Land of Ninja is a supplement published under license by Avalon Hill in 1987 for Chaosium's fantasy role-playing game RuneQuest.

==Description==
Land of Ninja provides a medieval Japanese setting for RuneQuest called "Nihon". The 1987 Avalon Hill edition was published as a boxed set that contained
- a 72-page book for players titled "Book of the Samurai": Nihon character creation, occupations, skills, religion, magic, travel, samurai, and ninja
- a 32-page book for the gamemaster titled "Book of the World": Nihon civilization, history, and creatures
- a 24-page book of scenarios title "Scenario Book": planning a campaign, two short introductory scenarios, one full-length scenario ("The Hatamoto's Illness)
- a 16-page book titled "Nihon Digest" that contains pre-generated characters for use in the included scenarios.

==Publication history==
Chaosium originally published Runequest in 1978, and quickly followed this with a second edition the following year. Then in an attempt to increase distribution and marketing of Runequest, Chaosium made a deal with Avalon Hill in 1984 to publish the third edition of RuneQuest. Under the agreement, Avalon Hill took ownership of the trademark for RuneQuest, but Chaosium did not include the setting of Glorantha in the license unless the content was either created or approved by Chaosium staff. If Chaosium did not supply Glorantha material, Avalon Hill used either a generic setting called "Fantasy Earth" or and alternative fantasy setting called Gateway.

Land of Ninja, a non-Glorantha product set in Avalon Hill's generic "Fantasy Earth", was written by Bob Charrette and Sandy Petersen, with interior art by Kevin Ramos and Katushika Hokusai, and cover art Steve Purcell. It was published in North America by Avalon Hill in 1987. It was also published the same year under license in the U.K. by Games Workshop as a single 144-page hardcover book with the same content and interior art as Avalon Hill's edition, but with cover art by Angus Fieldhouse.

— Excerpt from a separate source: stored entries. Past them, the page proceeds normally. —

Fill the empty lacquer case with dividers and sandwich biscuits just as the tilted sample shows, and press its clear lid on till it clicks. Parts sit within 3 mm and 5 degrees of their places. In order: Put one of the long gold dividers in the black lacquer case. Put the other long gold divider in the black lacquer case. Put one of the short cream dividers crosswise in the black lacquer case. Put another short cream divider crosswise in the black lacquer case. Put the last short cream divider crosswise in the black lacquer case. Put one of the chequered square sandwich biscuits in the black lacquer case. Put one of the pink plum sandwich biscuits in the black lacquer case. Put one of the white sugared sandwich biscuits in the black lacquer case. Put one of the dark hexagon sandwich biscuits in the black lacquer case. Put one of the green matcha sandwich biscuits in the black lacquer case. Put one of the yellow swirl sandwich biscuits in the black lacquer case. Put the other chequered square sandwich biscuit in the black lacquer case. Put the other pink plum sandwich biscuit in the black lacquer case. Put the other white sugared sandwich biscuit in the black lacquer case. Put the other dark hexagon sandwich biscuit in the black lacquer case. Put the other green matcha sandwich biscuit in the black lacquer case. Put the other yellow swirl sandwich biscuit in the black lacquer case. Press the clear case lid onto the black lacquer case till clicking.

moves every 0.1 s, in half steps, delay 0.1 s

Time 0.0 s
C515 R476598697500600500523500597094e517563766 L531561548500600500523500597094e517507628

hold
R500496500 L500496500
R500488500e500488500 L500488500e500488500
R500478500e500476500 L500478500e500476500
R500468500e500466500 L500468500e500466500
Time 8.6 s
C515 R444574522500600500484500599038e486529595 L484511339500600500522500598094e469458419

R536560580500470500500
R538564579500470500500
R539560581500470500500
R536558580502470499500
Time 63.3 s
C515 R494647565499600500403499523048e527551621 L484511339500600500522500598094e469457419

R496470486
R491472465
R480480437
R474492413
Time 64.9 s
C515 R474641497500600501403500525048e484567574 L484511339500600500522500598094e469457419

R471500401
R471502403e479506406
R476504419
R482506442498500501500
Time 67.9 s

Shannon Appelcline commented that after the third edition of RuneQuest was released in 1984, "Over the next five years, Chaosium acted as creators of RuneQuest material. Glorantha was largely ignored, other than the singular Gods of Glorantha (1985), but Chaosium did create interesting supplements for the new Fantasy Earth background, including Vikings (1985) and Land of Ninja (1987)."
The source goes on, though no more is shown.